Nachdem in der Nacht zum Mittwoch auf dem Flughafen Leipzig/Halle eine Drohne mit einem Sprengsatz gefunden wurde, spricht Innenminister Alexander Dobrindt (CSU) von einer „professionellen hybriden Bedrohungslage“.
„Dass sich eine Drohne bestückt mit Sprengstoff hier auf einem Flughafengelände befindet – das ist ein neues Bedrohungsszenario“, sagte er am Donnerstag vor Ort. „Es gehört zum Prinzip der hybriden Bedrohung, dass sich automatisch immer gleich klar ist, wo das herkommt.“ Diese Bedrohungslagen könnten allerdings nicht von Amateuren durchgeführt werden, sondern müssten sehr professionell vorbereitet sein, da sie ein hohes Maß an Technikerfahrung im Umgang mit Sprengstoff benötigten. „Das alles deutet nicht auf amateurhaftes Vorgehen hin.“
Der CSU-Politiker erinnerte daran, dass er vor wenigen Monaten deutlich gemacht habe, dass man die Bedrohungslage hochstufen müsse. „Weg von einer abstrakten Bedrohungslage hin zu einer hohen Gefährdung. Das zeigt sich auch gerade jetzt“, so Dobrindt.

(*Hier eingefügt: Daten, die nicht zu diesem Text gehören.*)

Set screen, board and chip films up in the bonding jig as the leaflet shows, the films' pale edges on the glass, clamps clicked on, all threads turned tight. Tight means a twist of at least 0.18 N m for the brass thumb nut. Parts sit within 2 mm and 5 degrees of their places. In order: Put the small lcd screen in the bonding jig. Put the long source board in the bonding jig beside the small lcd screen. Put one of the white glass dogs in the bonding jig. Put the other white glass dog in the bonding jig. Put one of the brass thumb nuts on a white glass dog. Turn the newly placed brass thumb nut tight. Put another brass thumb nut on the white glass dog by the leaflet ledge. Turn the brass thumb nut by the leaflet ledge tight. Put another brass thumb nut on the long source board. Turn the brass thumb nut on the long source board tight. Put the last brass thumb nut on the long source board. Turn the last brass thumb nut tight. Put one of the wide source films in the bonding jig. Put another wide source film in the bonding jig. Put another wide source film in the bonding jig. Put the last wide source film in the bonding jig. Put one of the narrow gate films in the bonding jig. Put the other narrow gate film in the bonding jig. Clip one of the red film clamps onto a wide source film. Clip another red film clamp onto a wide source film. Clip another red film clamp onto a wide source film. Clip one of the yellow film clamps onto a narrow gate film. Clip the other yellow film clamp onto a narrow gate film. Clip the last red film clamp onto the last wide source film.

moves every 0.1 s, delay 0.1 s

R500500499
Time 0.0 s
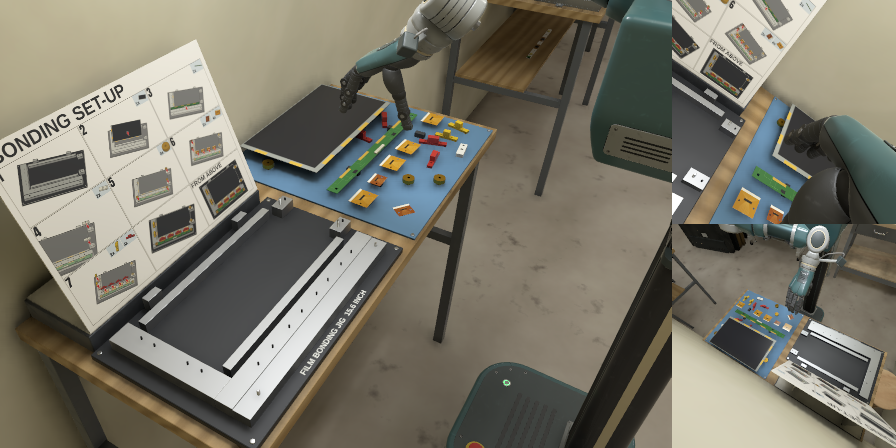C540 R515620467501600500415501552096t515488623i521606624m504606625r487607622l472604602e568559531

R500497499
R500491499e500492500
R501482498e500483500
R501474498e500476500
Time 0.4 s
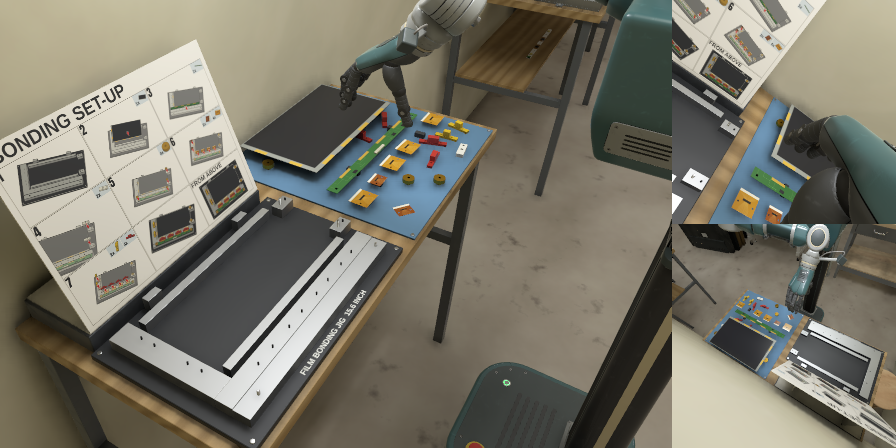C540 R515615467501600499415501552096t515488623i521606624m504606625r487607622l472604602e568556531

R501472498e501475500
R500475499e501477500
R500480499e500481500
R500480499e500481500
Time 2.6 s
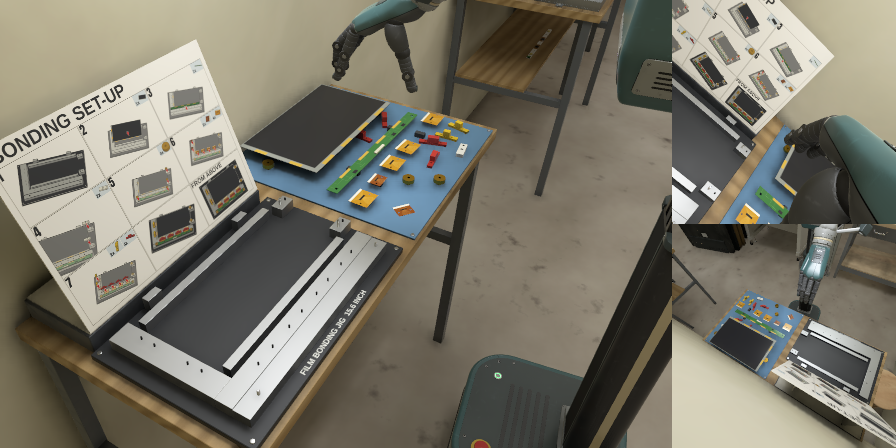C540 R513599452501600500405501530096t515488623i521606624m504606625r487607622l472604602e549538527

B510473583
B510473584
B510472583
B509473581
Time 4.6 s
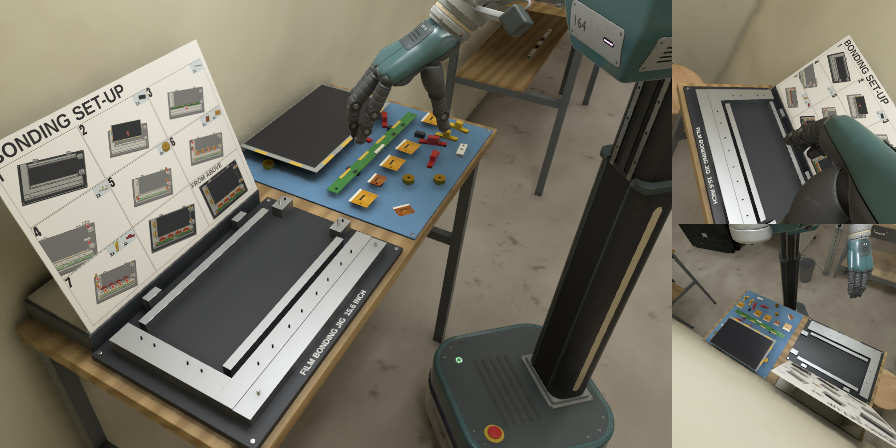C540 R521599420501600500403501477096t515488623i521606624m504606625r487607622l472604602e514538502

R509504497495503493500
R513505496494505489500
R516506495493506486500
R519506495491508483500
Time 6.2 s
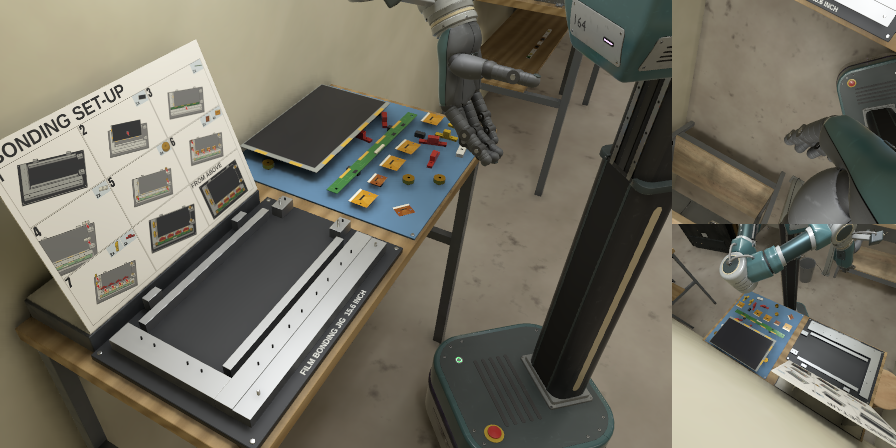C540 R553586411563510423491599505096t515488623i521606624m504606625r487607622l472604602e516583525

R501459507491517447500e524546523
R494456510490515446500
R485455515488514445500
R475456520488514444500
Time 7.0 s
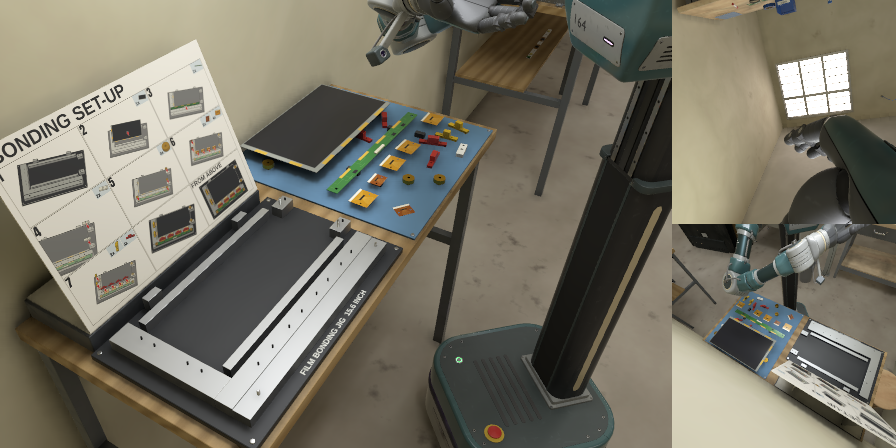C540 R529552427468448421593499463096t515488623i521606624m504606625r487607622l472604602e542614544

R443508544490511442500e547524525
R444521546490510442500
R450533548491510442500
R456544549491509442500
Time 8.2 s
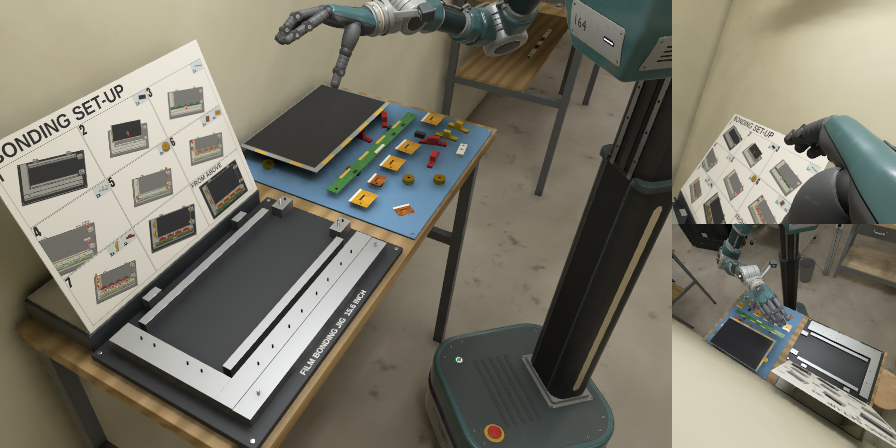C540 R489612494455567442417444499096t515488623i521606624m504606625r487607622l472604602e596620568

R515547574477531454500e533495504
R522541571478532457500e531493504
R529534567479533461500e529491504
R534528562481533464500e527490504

Bei professioneller Technik müsse man davon ausgehen, dass möglicherweise „die Täter auch die Abwehrmaßnahmen bereits kennen und darauf aufbauend Technologien verwenden, die durch bestehende Abwehrtechnik nicht identifiziert werden kann“, sagte der Innenminister. „Das heißt, es ist ein Wettlauf oder ein Wettrüsten, was wir hier erleben im Bereich der hybriden Bedrohung.“
Man habe es mit einem Wettbewerb zu tun, der „möglicherweise auch fremde Mächte miteinschließt – das wird Teil der Ermittlung sein -, die ganz offensichtlich zu erheblicher Verunsicherung in Deutschland beitragen wollen“, so Dobrindt.